Candidiasis oral: la forma eritematosa es la más frecuente y la menos reconocida
La candidiasis oral se asocia a la placa blanca desprendible, que es sin embargo solo una de sus formas y no la más común en el adulto portador de prótesis.
La forma pseudomembranosa, con placas blancas removibles que dejan una superficie enrojecida, es la que todos reconocen. Aparece en recién nacidos, inmunodeprimidos y tras terapia antibiótica.
La forma eritematosa se presenta en cambio como un simple enrojecimiento, sin placas, y es la que pasa inadvertida porque no se parece a lo que se espera.
La estomatitis protésica es su manifestación más frecuente: un área enrojecida que reproduce exactamente el contorno de la prótesis, a menudo asintomática.
Ese detalle del contorno es lo que permite el diagnóstico a simple vista. Un eritema que termina donde termina la prótesis no es una coincidencia.
La queilitis angular, con fisuras en las comisuras, es a menudo de origen candidiásico y se acompaña de una dimensión vertical reducida, que crea un pliegue donde la saliva se estanca.
Tratar la queilitis sin corregir la dimensión vertical lleva a recidivas continuas, y es la razón por la que una pomada sola rara vez resuelve.
Los factores predisponentes deben buscarse siempre, porque la candidiasis en un adulto sano es inusual.
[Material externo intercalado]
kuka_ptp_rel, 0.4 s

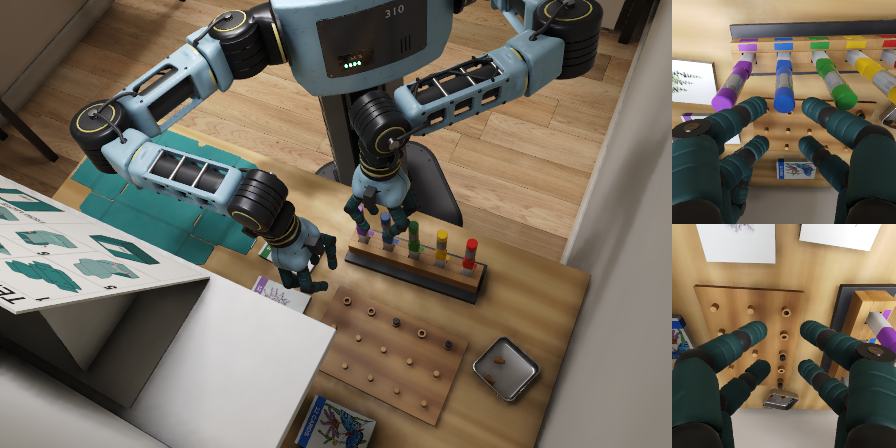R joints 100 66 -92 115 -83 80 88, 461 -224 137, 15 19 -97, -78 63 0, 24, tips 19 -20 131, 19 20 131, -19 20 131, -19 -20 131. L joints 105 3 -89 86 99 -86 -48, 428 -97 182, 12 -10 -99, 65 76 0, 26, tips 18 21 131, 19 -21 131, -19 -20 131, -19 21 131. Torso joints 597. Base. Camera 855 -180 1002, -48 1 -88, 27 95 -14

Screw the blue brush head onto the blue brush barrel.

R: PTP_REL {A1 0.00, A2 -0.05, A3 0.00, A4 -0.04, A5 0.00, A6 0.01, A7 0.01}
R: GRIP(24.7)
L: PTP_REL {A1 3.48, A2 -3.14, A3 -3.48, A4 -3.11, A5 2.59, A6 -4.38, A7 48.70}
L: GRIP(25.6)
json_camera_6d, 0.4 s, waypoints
Diabetes no controlada, terapia antibiótica reciente, corticoides inhalados, xerostomía, inmunodepresión.
Los corticoides inhalados para el asma son una causa frecuente y fácilmente corregible: basta enjuagarse la boca tras cada administración, indicación que muchos pacientes nunca han recibido.
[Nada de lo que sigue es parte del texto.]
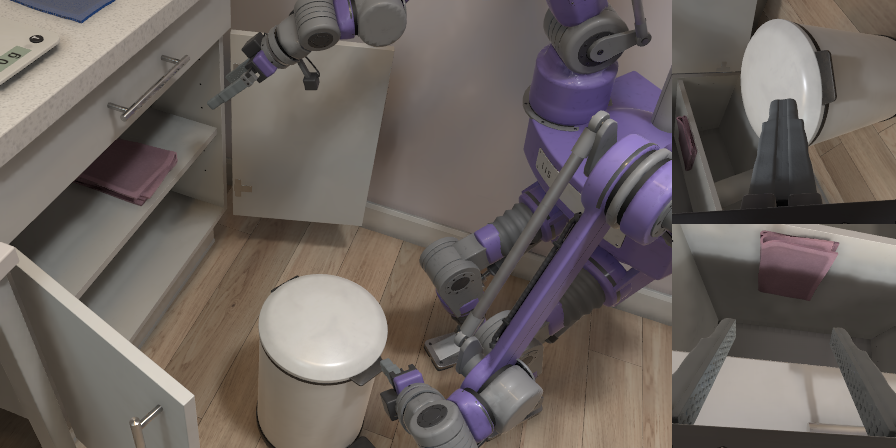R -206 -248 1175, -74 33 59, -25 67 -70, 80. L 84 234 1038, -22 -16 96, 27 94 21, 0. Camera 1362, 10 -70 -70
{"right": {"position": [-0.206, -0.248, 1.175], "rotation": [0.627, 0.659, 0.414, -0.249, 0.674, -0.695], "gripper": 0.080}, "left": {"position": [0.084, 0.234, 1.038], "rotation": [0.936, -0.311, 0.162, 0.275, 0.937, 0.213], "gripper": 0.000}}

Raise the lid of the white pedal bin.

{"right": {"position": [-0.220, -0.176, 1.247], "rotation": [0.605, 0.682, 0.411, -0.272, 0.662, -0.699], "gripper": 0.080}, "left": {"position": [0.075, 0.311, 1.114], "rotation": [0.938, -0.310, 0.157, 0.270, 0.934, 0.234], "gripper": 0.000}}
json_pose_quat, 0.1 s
El tratamiento tópico es de primera elección en las formas localizadas. Miconazol gel o nistatina suspensión, mantenidos en boca el tiempo indicado y no deglutidos de inmediato.
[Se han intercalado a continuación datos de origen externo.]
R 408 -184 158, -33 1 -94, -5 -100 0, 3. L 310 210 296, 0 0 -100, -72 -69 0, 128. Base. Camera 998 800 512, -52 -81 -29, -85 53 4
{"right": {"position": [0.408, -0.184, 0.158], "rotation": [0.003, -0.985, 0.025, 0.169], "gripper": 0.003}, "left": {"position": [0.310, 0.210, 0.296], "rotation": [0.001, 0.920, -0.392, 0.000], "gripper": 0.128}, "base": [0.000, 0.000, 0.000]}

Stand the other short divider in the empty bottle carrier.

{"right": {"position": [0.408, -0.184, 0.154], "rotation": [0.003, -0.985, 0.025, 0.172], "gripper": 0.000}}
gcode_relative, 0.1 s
El miconazol tiene una interacción relevante con los anticoagulantes orales, y debe comprobarse la terapia en curso antes de prescribirlo. Es la interacción que más se olvida porque el producto parece inocuo.
La desinfección de la prótesis forma parte de la terapia, no es un consejo accesorio. El hongo coloniza la resina, y una prótesis no tratada reinfecta la mucosa en cuanto termina la terapia.
En síntesis: la forma eritematosa es la más frecuente y se reconoce por el contorno que reproduce la prótesis, los factores predisponentes deben buscarse siempre, el miconazol interactúa con los anticoagulantes, y sin desinfectar la prótesis la recidiva es segura.